Neu im Staatsgeschäft

Der ehemalige UÇK-Kommandant Hashim Thaçi war zu Gast an der Freien Universität Berlin. von sonja vogel

Hoher Besuch hatte sich am 8. Februar im Osteuropa-Institut der FU Berlin angekündigt. Im etwas schäbigen Hörsaal A stellte sich der Gastredner im Maßanzug ans Pult. »Heute Gruppenarbeit bis 17.10 Uhr« stand hinter ihm an der verschmierten Tafel geschrieben. Hashim Thaçi, der Vorsitzende der oppositionellen »Demokratischen Partei Kosova« (PDK), hielt einen Vortrag mit dem Titel: »From Unmik-Administration towards Independence?« 40 Zuhörer hatten sich eingefunden, darunter kaum Fachpublikum.

Dabei ist Thaçi ein wichtiger politischer Akteur. Er war Mitbegründer und Kommandant der »Befreiungsarmee Kosova« (UÇK). Bereits 1998 nahm er an internationalen Verhandlungen teil. Nach der Auflösung der UÇK wurde er, gegen den wenig später ergebnislos Ermittlungen in Den Haag aufgenommen worden sein sollen, zum Premierminister der provisorischen Regierung. Seit 2000 ist er Vorsitzender der PDK.

Sein Werdegang steht exemplarisch für die UÇK-Kader, die heutzutage das politische Establishment des Kosovo stellen. Kai Eide, UN-Sonderbeauftragter, bemerkt in seinem aktuellen Bericht, Korruption und organisierte Kriminalität zögen sich bis in die politische Führung der Provinz. Doch die Kosovo-Regierung weigere sich, gegen die Kriminalitität in den eigenen Reihen vorzugehen. Thaçi selbst wird von der Weltwoche, die sich auf einen BND-Bericht beruft, als »Key-Player« der organisierten Kriminalität bezeichnet.

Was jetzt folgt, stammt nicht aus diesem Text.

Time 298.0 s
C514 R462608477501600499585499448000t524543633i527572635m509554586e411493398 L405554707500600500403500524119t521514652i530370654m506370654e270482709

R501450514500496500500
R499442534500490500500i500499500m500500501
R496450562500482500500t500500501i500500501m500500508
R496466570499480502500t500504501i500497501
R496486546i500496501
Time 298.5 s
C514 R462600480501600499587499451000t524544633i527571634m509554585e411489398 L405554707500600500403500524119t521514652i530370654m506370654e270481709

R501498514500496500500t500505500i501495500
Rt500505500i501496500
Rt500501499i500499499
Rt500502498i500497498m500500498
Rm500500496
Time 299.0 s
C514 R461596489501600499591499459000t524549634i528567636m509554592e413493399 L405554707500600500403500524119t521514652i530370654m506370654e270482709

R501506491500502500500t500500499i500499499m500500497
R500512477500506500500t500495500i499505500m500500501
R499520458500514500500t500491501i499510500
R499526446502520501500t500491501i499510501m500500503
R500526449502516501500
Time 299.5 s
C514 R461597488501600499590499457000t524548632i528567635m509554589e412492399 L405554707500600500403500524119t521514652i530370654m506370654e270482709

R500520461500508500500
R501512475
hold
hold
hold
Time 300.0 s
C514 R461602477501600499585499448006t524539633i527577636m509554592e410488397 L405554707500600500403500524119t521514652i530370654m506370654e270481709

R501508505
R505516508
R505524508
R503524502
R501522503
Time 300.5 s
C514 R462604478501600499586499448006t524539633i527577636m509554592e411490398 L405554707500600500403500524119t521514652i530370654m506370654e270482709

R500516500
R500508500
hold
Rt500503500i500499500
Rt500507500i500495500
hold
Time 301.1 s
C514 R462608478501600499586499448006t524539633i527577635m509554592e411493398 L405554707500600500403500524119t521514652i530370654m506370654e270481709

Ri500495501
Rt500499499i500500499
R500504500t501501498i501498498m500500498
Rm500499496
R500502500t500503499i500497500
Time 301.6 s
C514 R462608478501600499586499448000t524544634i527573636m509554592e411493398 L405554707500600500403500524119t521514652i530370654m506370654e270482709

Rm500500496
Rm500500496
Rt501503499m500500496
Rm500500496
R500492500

Obwohl vor diesem Hintergrund die Einladung der Freien Universität verwundert, war es an diesem Nachmittag eher Thaçis fehlende Professionalität, die es selbst ihm Wohlgesinnten schwer machte, in ihm einen ernst zu nehmenden Politiker zu sehen. In seinem Vortrag ging es um die Unabhängigkeit des Kosovo als Voraussetzung für eine Entwicklung nach westlichem Vorbild. Er versprach gleiche Rechte für alle. Mehrfach nach den Folgen der antiserbischen Ausschreitungen im Jahr 2004 gefragt, verurteilte er diese als »inakzeptabel«. Er sagte, die Täter seien »verfolgt und angeklagt worden« und alle Flüchtlinge seien zurückgekehrt. Human Rights Watch hingegen weist darauf hin, dass der größere Teil dieser Menschen noch immer als »Displaced Persons« in Serbien-Montenegro lebe.

Einen seltsamen Vergleich fand der Referent beim Thema Minderheitenrechte. »Die fünf Prozent Serben im Kosovo haben mehr Rechte als die 30 Prozent Albaner in Mazedonien.« Ob das nicht die Gefahr gewaltsamer Unabhängigkeitsbestrebungen auch in Mazedonien bedeute? Thaçi, der es besser wissen müsste, antwortete mit einem klaren »Nein«. Es gebe ja das Abkommen von Ohrid, das im Jahr 2001 nach den kriegerischen Auseinandersetzungen unter internationalem Druck geschlossen wurde.

Berichte über seine Verstrickungen mit der Mafia nannte Thaçi »serbische Propaganda«. In einem optimistischen Zehn-Punkte-Plan für den Kosovo nannte er die Mitgliedschaft in der Nato und der EU sowie den Kampf gegen den Terror als Ziele. Mit der Realität hat dies nicht viel zu tun. Nach dem Sieg der »erfolgreichsten Befreiungsarmee der Welt« kämpfe er, Thaçi, nun in der Politik.

Zwar hat ihn auch die Friedrich-Ebert-Stiftung zum internen »Expertengespräch« geladen, was darauf hindeutet, dass seine Bedeutung wächst. Doch zumindest an der Universität wird er noch als Schmuddelkind behandelt. Seinen verstorbenen Kontrahenten Ibrahim Rugova hätte man sicher nicht vor einer ungeputzten Schultafel postiert. Würde Thaçi sich geschickter anstellen, könnte aus ihm ein kosovarischer Djindjic werden. Der war ein Nationalist mit dem Ruf eines großen Liberalen, ein viel gelobter Vorkämpfer gegen Korruption, der seinen Verstrickungen mit der Mafia letztlich selbst zum Opfer fiel.